聖 書:ピリピ1:27~30

(27)ただ、あなたがたはキリストの福音にふさわしく生活しなさい。そして、わたしが行ってあなたがたに会うにしても、離れているにしても、あなたがたが一つの霊によって堅く立ち、一つ心になって福音の信仰のために力を合わせて戦い、
(28)かつ、何事についても、敵対する者どもにろうばいさせられないでいる様子を、聞かせてほしい。このことは、彼らには滅びのしるし、あなたがたには救のしるしであって、それは神から来るのである。
(29)あなたがたはキリストのために、ただ彼を信じることだけではなく、彼のために苦しむことをも賜わっている。
(30)あなたがたは、さきにわたしについて見、今またわたしについて聞いているのと同じ苦闘を、続けているのである。

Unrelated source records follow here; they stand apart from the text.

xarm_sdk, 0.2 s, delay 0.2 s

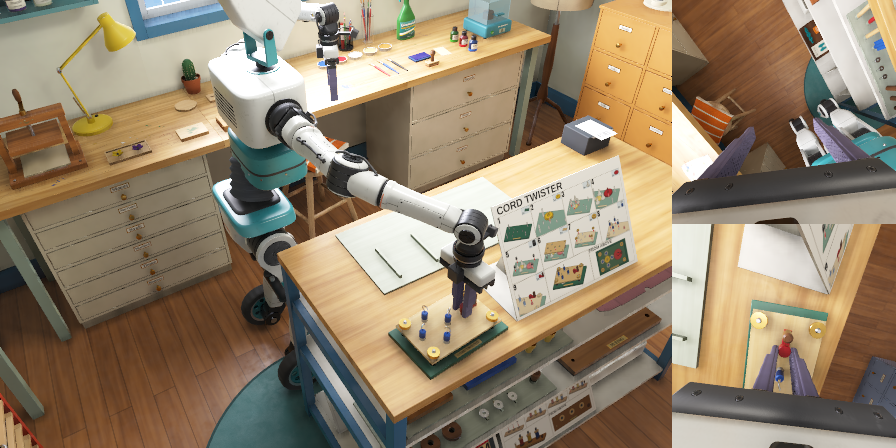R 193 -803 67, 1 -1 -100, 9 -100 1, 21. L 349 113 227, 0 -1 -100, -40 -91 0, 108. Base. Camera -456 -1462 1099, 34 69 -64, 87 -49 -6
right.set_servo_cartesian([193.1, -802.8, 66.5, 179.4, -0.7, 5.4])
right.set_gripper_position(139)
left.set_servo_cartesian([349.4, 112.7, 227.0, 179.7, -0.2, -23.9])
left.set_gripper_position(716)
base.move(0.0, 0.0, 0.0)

ピリピ人への手紙1章の最後となる。前回は生きることはキリスト、死ぬことは益であるというパウロの信仰告白を見た。どんな状況にあってもキリストが崇められることはできる。パウロの喜びはそこにあった。

Ⅰ.キリストの福音にふさわしく
パウロは自分の信仰を表明した後に、あなたがたはとピリピの信徒たちに心を向ける。キリストの福音に相応しい生活をするようにと勧めている。まず、一つの霊に堅く立ちなさいと言う。教会にあっても、個々人の背景や考え方は違う部分も多い。しかし、聖霊は一つである。聖霊は全てを越えて一つとなすことができる。福音の戦いのために、一つ心となれとある。戦いの目標は神様の勝利がこの世になされることである。ペンテコステの出来事を思い起こす。それまで弟子たちはバラバラであったが、聖霊によって一つとなり、福音の前進のために一つ心で戦った。この時が教会の始まりであり、今も変わってはいない。聖霊が私たちを結び合わせ、神の国の拡大という使命によって一つとなるのである。

Ⅱ.戦いの勝利者にふさわしく
現代日本の教会に目に見える戦いはあまりない。この時、ピリピ教会にとって、敵対する者は確かに存在していた。イエス様を反対するユダヤ教徒、ギリシャの神々を信じてイエス様に反対する者たち、ローマ皇帝を崇拝させようとする者たちがいた。教会が迫害を受けることが普通の時代であった。その時代背景の上に、敵対する者の滅びが語られている。歴史上、キリスト教に反対し、教会を迫害した国家、権力、団体はどうなったのか。皇帝や王に対する崇拝、啓蒙主義による革命の時代、共産主義興隆の時代…、世界的、組織的に個人的にキリスト教は絶え間ない迫害を受けてきた。どの時代にも神様が勝利をとられてきた。私たちに目に見える戦いはあまりないが、世界を覆うような国家主義、民族主義、暴力主義に抵抗していかなければならない。

Ⅲ.キリストにならう者にふさわしく
イエス様の生涯は苦闘の連続であった(イザヤ53章、苦難の僕、参照)。イエス様の地上の生涯の間に、この御方を受け入れることができた人々はごく少数であっただろう。人間の偏狭さ、不信、妬み、やっかみ、無関心、あらゆるとが、汚れや罪がイエス様を取り巻いていた。イエス様は決して左右されずに真実に福音を語り、真直ぐに十字架への道を歩まれた。イエス様を信じて歩む者も、この世にあって、信仰ゆえに苦しむ道を歩むこともある。そのような時にこそイエス様の守りと導きがある(ヨハネ17:6~19)。この世に対して痛みや苦しみを感じる時にこそ、イエス様が近いことを覚えよう。この世と対立ではない、妥協でもない、必ずや祝福された第3の道が備えられていくことを信じる。

終わりの近いこの時、闇は深まり、悪ははびこる。この世の悪は神様が予定されているもの以上には決してならない。やがて、イエス様は義の衣をまとって、勝利の主として来てくださる。私たちも勇気、力、愛をいただいき、この世にあって生きていこう。